To her surprise, she felt the touch of Patty’s hand, taking her fingers and drawing it away from the stage into her grip. “He’s only sorry you wasted some of the good things He gave you. God wasn’t the obstacle in your path, Libby. You were. When you chased your dream, you chased a future on a path so narrow there was no room for anybody to come with you, even Him.”
“Then if I take this contract in Nashville, He’ll be happy for me? I’ll have His blessing and all that?” She tried to suppress the bitterness in her voice, but it was there all the same. Imagining God pulling away her last opportunity as punishment for all her mistakes. Maybe through the accident of a fir tree and a highway roadside in the snow.
“That depends on what you do with it,” Patty said. “Whether you waste that opportunity or use it to do something good. Something worthwhile besides sell your talent to sing songs you don’t care about.”

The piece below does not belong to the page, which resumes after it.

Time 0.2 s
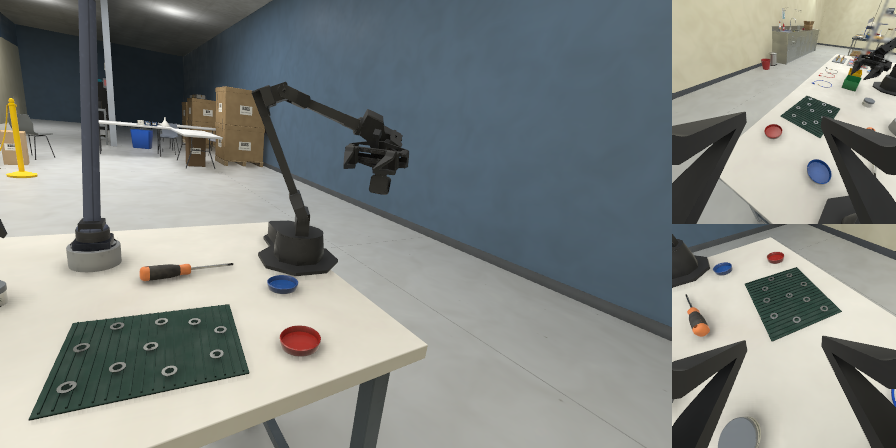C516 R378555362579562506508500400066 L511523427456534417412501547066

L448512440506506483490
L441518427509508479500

In the darkness, Libby met Patty’s gaze again, clinging to the hand holding her own as if it would stop the trembling in her legs, the fear in her mind. Her imagination molded Patty as a veil between herself and God, the last thread holding her back from facing Him with all her pain.
“Right now, what do you think you would do with it?” whispered Patty.

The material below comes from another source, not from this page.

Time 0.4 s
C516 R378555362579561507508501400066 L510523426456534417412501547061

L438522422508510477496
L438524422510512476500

Libby didn’t answer, unable to find the words at this moment.
From the auditorium, the roar of voices interrupted her thoughts. The rush of an audience cheering wildly, a crowd of strangers filling the seats with applauding hands and eager faces.
Libby’s gaz
e swerved from them to Patty again, where her eyes met a serene smile, a glint of something secretive beneath it.

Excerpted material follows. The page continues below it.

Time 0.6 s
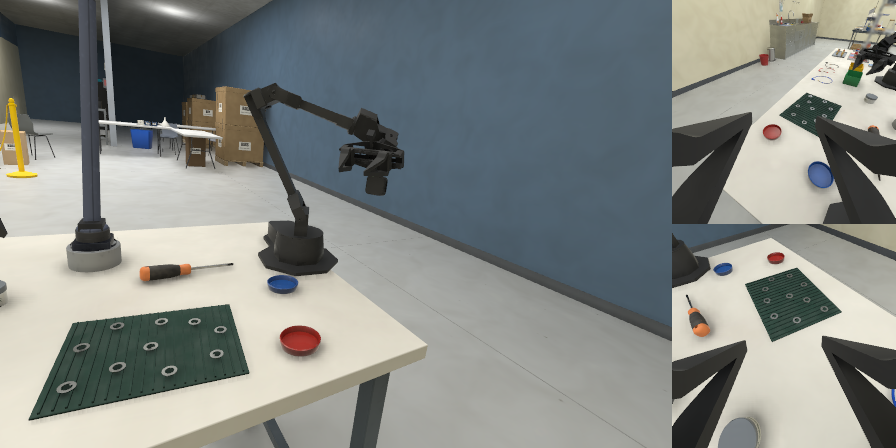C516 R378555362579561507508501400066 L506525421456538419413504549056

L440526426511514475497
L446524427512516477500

“Let’s find out.” Patty answered the question for her, glancing up to the stage above them. The microphone was front and center again, a figure standing before it, onstage in the glow of the magnificent lights.
There, before the adoring audience, stood Libby Taylor. Onstage at the Ryman Auditorium, the way she had dreamed of standing since she was a little girl listening to the Saturday night performances on the radio. Now she was watching herself, a glamorous appearance in a dress that rivaled the style of Patty Craye in her own career, creating a slender, tall figure before the audience’s gaze.
She was in a floor-length gown of velvet fitted and falling to the floor in an elegant train, the glitter of rhinestones like diamonds around her hem and neckline. Her hair flowed in a long mane, the dark sheen of ebony in the stage’s glow. A smile of pleasure graced her mouth as she faced the crowd cheering enthusiastically below. From somewhere behind her, the opening strains of a song, the sound of a piano and electric guitar striking up a familiar tune.
Onstage, the dream-Libby’s smile grew sultry, her fingers touching the mic as she drew closer. A pair of brilliant red lips parted to release a voice aching with sadness, the longing tones channeling the legendary singer whose music she admired so deeply.
“Sweet dreams, keep haunting me,” she sang. “Let me be free of all these cares...”
17
“If someday, I’m finally free... there won’t be no more dreams for me.” The dream-Libby crooned this final chorus tenderly, the words dying away in a soft ache. Once again, her eyes drifted closed as they did before listeners in countless bars and clubs.
Only this time, the response was the appreciation of true fans. A few members of the audience rose in a standing ovation, while others whistled. There was no trace of heckles or obscenities amidst the sounds.